Si au contraire l'accueil pré-adoptif a eu une issue positive (pour la constatation de laquelle le Tribunal aura entendu les adoptants et le mineur s'il en a l’âge), il y a lieu à l'adoption proprement dite après un an de placement.

Si durant le placement un époux meurt, l'adoption peut être également maintenue à l'égard de l'autre à la demande de l'époux survivant avec effet à l'égard du conjoint décédé à la date du décés (notamment avec effets successoraux).
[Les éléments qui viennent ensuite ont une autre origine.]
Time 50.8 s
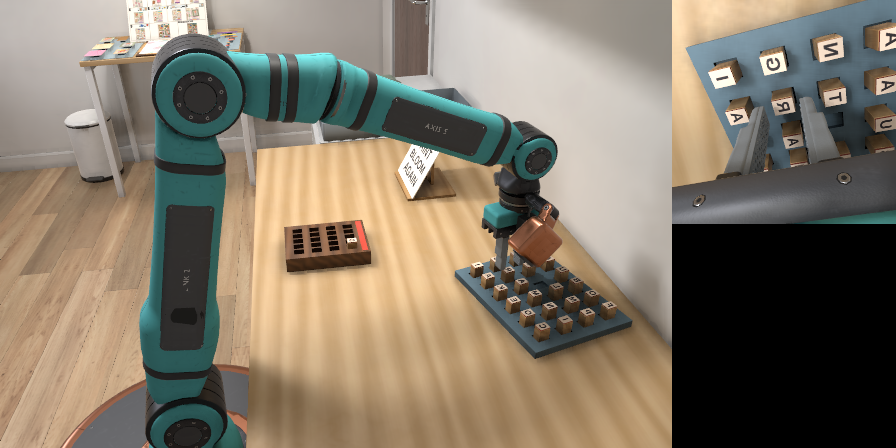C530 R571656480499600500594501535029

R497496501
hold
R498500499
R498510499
Au contraire si au cours du placement une séparation intervient entre les adoptants, le Tribunal décidera de prononcer l'adoption à l'égard de l'un des deux ou des deux dans l'intérêt exclusif de l'enfant

L'enfant sera destiné à entrer alors dans une famille déjà séparée mais ce qui ne doit pas surprendre puisque cela peut arriver aussi aux enfantsbiologiques d'un couple.

Ces deux cas sont les seuls où l'adoption peut être prononcée en faveur d'un parent isolé.
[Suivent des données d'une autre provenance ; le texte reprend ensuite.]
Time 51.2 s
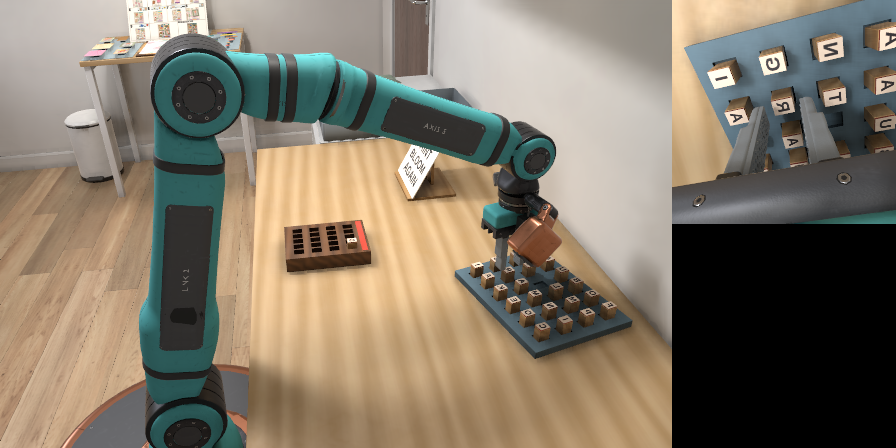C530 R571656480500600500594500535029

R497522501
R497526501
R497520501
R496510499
Par l'effet de l'adoption, l'adopté acquiert le statut d'enfant légitime des adoptants dont il acquiert et transmet le nom.

Avec l'adoption cesse les rapports de l'adopté avec sa famille d'origine, sauf pour les empêchements à mariage pour éviter d'éventuelles relations incestueuses du point de vu biologique.

Il est fait interdiction à l'Etat Civil de faire mention dans les certificats de l'adoption.

La loi prévoit cependant que le mineur en soit informé par ses parents adoptifs qui ont le choix du moment et de la forme de cette information.

Les informations concernant l'identité des parents biologiques peuvent être fournies aux parents adoptifs qui exercent l'autorité parentale sur autorisation du Tribunal des mineurs (pour motif grave) (par exemple pour des renseignements sur les maladies génétiques).

L'adopté n'aura droit de connaître l'identité de ses parents biologique qu’à l'âge de 25 ans.

Il peut demander à connaître l'identité de ses parents biologiques auparavant dès l'âge de 18 ans s'il existe des motifs graves tenant à sa santé psychologique ou physiologique qui serait évaluée par le Tribunal des mineurs.

En conclusion, les deux pays transalpins avec de fortes racines communes sur le plan juridique se sont dotés de procédures d'adoptions assez proches qui se sont différenciées avec le temps.

Reste cependant l'existence de fond du principe de l'intérêt supérieur de l’enfant.